Block Coordinate Descent Methods for Optimization under J-Orthogonality Constraints with Applications
Di He, Ganzhao Yuan, Xiao Wang, Pengxiang Xu
TL;DR
This work tackles optimization problems constrained to J-orthogonal matrices, where the constraint takes the form $\mathbf{X}^\top \mathbf{J} \mathbf{X} = \mathbf{J}$ and the objective is a smooth (often finite-sum) function. It introduces JOBCD, a block coordinate descent framework with two variants: GS-JOBCD, which updates 2-by-2 blocks via a Gauss-Seidel-inspired majorization-minimization surrogate, and VR-J-JOBCD, a variance-reduced Jacobi method designed for large-scale finite-sum problems and parallel execution.
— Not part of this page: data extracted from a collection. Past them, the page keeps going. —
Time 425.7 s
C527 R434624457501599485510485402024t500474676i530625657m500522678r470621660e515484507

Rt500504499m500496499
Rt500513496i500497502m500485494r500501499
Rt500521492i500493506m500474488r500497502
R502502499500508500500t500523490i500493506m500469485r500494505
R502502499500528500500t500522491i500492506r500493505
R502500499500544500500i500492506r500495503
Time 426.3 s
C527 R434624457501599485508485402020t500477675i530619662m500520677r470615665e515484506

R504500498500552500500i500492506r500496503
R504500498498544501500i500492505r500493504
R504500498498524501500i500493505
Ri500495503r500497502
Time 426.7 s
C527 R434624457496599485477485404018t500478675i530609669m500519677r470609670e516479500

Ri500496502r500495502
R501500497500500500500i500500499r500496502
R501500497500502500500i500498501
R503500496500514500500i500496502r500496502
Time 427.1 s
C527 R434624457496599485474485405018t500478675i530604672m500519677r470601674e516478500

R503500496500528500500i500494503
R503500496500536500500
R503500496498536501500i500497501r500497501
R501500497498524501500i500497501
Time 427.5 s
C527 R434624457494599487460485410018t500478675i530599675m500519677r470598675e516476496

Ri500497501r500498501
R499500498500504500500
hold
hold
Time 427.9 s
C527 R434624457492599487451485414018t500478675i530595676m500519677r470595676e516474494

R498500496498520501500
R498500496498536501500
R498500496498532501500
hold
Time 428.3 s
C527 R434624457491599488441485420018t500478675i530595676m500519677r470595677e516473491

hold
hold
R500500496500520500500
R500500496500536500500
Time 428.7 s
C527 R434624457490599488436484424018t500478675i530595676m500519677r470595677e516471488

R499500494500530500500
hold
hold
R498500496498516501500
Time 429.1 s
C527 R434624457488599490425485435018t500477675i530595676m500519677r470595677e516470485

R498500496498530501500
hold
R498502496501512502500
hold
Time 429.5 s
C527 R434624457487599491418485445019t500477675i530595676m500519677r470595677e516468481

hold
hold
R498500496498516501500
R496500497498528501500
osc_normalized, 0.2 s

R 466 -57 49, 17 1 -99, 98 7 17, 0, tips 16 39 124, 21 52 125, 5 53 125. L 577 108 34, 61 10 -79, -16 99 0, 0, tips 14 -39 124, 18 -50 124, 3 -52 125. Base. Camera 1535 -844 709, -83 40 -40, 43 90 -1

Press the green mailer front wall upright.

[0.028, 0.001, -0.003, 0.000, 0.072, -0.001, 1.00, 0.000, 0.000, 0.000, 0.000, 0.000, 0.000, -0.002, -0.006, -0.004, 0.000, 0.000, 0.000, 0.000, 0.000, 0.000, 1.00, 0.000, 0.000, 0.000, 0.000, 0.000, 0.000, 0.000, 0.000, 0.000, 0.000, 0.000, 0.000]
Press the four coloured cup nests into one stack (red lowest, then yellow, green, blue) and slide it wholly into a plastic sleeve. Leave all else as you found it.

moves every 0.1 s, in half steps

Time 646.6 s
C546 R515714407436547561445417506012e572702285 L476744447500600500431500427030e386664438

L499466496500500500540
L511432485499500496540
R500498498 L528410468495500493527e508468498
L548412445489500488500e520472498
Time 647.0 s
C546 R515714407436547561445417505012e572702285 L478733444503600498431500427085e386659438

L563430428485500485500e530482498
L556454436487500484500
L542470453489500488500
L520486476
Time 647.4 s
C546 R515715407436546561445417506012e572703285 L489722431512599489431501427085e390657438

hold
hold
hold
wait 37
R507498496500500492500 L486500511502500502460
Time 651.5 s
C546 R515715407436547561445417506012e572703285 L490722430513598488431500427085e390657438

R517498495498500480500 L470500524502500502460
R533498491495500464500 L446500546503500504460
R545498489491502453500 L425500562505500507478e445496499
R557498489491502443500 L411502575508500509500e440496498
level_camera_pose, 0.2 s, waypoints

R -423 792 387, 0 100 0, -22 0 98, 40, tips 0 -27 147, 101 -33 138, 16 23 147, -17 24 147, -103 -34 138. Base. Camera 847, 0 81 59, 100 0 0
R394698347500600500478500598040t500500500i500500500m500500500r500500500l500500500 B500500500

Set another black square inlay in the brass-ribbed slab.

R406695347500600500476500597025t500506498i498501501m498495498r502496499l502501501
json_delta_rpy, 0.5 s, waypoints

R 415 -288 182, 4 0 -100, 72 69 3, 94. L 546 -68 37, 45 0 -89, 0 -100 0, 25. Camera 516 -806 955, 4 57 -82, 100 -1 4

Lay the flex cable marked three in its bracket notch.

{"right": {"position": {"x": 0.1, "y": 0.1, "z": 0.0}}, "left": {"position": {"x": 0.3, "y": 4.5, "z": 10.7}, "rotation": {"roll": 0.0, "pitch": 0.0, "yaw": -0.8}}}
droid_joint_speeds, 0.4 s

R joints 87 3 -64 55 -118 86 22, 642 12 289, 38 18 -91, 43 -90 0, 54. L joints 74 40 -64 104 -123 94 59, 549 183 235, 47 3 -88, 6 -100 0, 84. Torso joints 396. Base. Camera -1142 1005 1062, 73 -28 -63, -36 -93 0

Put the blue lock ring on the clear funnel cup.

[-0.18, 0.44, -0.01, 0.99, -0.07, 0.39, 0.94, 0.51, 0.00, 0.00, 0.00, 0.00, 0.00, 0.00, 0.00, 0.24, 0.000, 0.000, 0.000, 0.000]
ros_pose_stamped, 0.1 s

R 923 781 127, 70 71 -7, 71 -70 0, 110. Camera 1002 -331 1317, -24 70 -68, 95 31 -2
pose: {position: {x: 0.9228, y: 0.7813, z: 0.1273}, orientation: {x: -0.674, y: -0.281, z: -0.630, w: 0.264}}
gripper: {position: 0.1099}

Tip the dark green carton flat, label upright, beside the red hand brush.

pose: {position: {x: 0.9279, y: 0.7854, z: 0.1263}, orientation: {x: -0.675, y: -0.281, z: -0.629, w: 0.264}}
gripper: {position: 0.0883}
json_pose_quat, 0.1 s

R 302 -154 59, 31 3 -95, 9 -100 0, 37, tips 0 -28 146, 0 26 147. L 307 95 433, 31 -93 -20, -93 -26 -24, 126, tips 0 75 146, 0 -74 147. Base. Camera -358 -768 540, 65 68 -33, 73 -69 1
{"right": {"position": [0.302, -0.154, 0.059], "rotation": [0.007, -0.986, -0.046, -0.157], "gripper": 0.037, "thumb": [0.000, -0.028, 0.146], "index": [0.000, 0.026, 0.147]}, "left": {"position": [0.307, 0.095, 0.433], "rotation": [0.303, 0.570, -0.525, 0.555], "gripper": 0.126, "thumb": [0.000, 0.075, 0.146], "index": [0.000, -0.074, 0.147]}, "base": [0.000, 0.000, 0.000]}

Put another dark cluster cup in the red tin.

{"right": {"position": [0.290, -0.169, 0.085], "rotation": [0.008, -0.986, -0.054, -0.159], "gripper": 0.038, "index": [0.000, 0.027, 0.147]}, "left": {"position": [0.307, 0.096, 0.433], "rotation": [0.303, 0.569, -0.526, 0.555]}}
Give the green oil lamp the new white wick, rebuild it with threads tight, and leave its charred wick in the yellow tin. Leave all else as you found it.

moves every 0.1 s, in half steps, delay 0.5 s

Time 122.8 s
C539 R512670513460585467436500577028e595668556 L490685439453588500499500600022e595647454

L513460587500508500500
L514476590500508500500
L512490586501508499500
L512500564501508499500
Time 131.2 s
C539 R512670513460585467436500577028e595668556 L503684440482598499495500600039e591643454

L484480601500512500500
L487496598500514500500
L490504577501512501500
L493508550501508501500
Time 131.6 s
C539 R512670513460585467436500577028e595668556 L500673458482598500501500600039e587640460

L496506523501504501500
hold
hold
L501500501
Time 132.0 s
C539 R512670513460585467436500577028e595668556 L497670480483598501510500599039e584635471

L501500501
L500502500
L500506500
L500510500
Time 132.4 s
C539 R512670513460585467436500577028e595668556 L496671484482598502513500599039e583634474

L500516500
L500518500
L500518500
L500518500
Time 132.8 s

The authors establish optimality conditions on the J-manifold, global convergence to block-stationary points, and strong convergence under the KL property, with explicit iteration complexities: GS-JOBCD achieves $\mathcal{O}(\Delta_0 N / \varepsilon)$ and VR-J-JOBCD achieves $\mathcal{O}(nN + \Delta_0 \sqrt{N} / \varepsilon)$. Empirically, JOBCD variants outperform state-of-the-art methods across hyperbolic eigenvalue problems, hyperbolic structure probing, and ultrahyperbolic KG embedding, highlighting improved accuracy and efficiency, particularly in large-scale finite-sum settings. The framework thus offers a scalable and theoretically grounded approach to nonconvex optimization under J-orthogonality with broad applicability in hyperbolic and ultrahyperbolic learning tasks.
Abstract
The J-orthogonal matrix, also referred to as the hyperbolic orthogonal matrix, is a class of special orthogonal matrix in hyperbolic space, notable for its advantageous properties. These matrices are integral to optimization under J-orthogonal constraints, which have widespread applications in statistical learning and data science. However, addressing these problems is generally challenging due to their non-convex nature and the computational intensity of the constraints. Currently, algorithms for tackling these challenges are limited. This paper introduces JOBCD, a novel Block Coordinate Descent method designed to address optimizations with J-orthogonality constraints. We explore two specific variants of JOBCD: one based on a Gauss-Seidel strategy (GS-JOBCD), the other on a variance-reduced and Jacobi strategy (VR-J-JOBCD). Notably, leveraging the parallel framework of a Jacobi strategy, VR-J-JOBCD integrates variance reduction techniques to decrease oracle complexity in the minimization of finite-sum functions. For both GS-JOBCD and VR-J-JOBCD, we establish the oracle complexity under mild conditions and strong limit-point convergence results under the Kurdyka-Lojasiewicz inequality. To demonstrate the effectiveness of our method, we conduct experiments on hyperbolic eigenvalue problems, hyperbolic structural probe problems, and the ultrahyperbolic knowledge graph embedding problem. Extensive experiments using both real-world and synthetic data demonstrate that JOBCD consistently outperforms state-of-the-art solutions, by large margins.